Jeffrey Goldberg is an American journalist, who has been National Correspondent for The Atlantic since 2007. Previously, he was Middle East and Washington correspondent, for the New Yorker, and wrote for the New York Times Magazine, and New York Magazine, and the Jewish Daily Forward. He has been a columnist for The Jerusalem Post.[1]
Liberal Jewish blogger Richard Silverstein says of him,
Goldberg is a bellwether Jewish journalist. He buys into what I call the corporate Jewish consensus and has a lot of the bad habits that such Jewish I-P journalists have which I’ve written of here. But he’s sophisticated enough that he sometimes has a trenchant and provocative perspective on issues and takes an independent view of things. So his type of journalist plays a large role in the Jewish community. If he hates you then it gives the radical right a license to kill. If he holds his fire or even speaks favorably, then a whole host of enemies are disempowered.[2]
Goldberg is the recipient of the 2003 National Magazine Award for Reporting for his coverage of Islamic terrorism. He is also the winner of the International Consortium of Investigative Journalists prize for best international investigative journalist; the Overseas Press Club award for best human rights reporting; and the Abraham Cahan Prize in Journalism. He is also the recipient of 2005's Anti-Defamation League Daniel Pearl Prize.
In 2001, Goldberg was appointed the Syrkin Fellow in Letters of the Jerusalem Foundation and was appointed in 2002 to be a public policy scholar at the Woodrow Wilson International Center for Scholars in Washington, D.C.
During the 2008 campaign, he had an extensive conversation with Barack Obama, in which Obama expressed sadness at the loss of a traditional affinity between African Americans and Jewish Americans. He called the "fundamental premise of Israel and the need to preserve a Jewish state that is secure is, I think, a just idea and one that should be supported here in the United States and around the world." The future President recounted talking to Palestinian students in Ramallah, "Look, I am sympathetic to you and the need for you guys to have a country that can function, but understand this: if you’re waiting for America to distance itself from Israel, you are delusional. Because my commitment, our commitment, to Israel’s security is non-negotiable."[3]
He writes, with respect to the book The Israel Lobby and U.S. Foreign Policy, "I have promised myself never to mention [Stephen] Walt, or his more academically-accomplished though equally-grubby partner, John Mearsheimer, without quoting Walt's Foreign Policy colleague David Rothkopf on their detestable careers: 'They may not be anti-Semites themselves but they made a cynical decision to cash in on anti-Semitism by offering to dress up old hatreds in the dowdy Brooks Brothers suits of the Kennedy School and the University of Chicago.'"[4]

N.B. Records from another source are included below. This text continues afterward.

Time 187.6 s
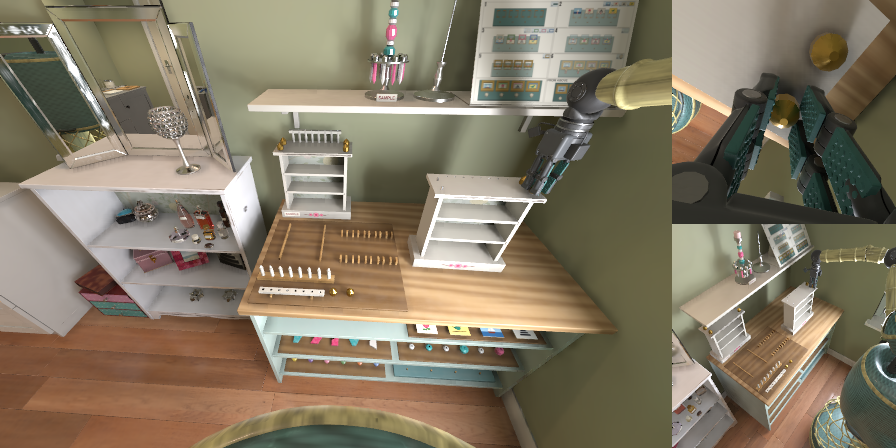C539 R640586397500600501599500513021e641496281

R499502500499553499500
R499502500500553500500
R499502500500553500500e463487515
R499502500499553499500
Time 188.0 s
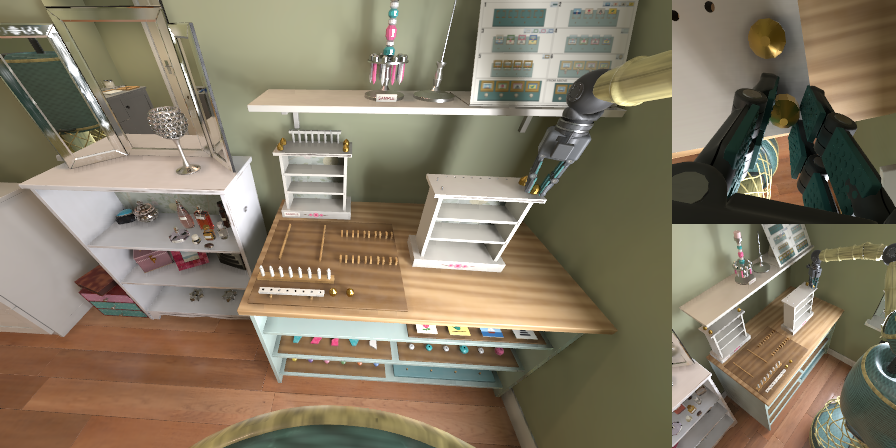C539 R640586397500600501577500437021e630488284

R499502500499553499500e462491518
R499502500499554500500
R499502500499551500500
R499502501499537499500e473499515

Richard Silverstein, reflecting on Goldberg's column about J Street, in which he interviewed Jeremy Ben Ami, executive director of the new lobbying organization. The Mearsheimer-Walt book was prominent in the discussion. "Jeremy does well refusing to renounce Walt’s support, both Goldberg (who I expected) and Ben-Ami (who I didn’t) seriously mischaracterize the book’s central tenet. Here is Goldberg:
Stephen Walt and John Mearsheimer blame the organized American Jewish community for starting the Iraq War and even helping cause 9/11? It’s a statement of fact, it’s in their book.
Silverstein responded,
They blame “Jewish neocons” for the war. That is even overstating it. They blame Jewish neocons for providing some of the key intellectual underpinning for the movement leading to the war. And they claim that the reason for such Jewish neocon support was a sense among them that this would support Israel’s aims in the region. Now, you can argue with this thesis from various angles. But it seems to me that it is at least in part accurate and certainly deserving of serious debate instead of derisive dismissal.
Also, Silverstein accused Goldberg, in the interview, of lazy journalism, characterizing Max Blumenthal and Helena Cobban as anti-Zionists attending a blogger panel at the J Street conference. [2]
Commenting on the film "Obsession: Radical Islam's War Against the West" he said he had watched a 12-minute version of the film, "but it was enough for to understand that it is the work of hysterics. One of my favorite hysterics, the Jerusalem Post's Caroline Glick, is featured prominently, pieces of the sky falling about her head as she rants about the End of Days." He called Aish HaTorah "the most fundamentalist movement in Judaism today. Its operatives flourish in the radical belt of Jewish settlements just south of Nablus, in the northern West Bank, and their outposts across the world propagandize on behalf of a particularly sterile, sexist and revanchist brand of Judaism. Which is amusing, of course, because "Obsession" is meant to expose a particularly sterile, sexist and racist brand of Islam." He also excoriated Ronn Torossian for his work with this film and general style.[5]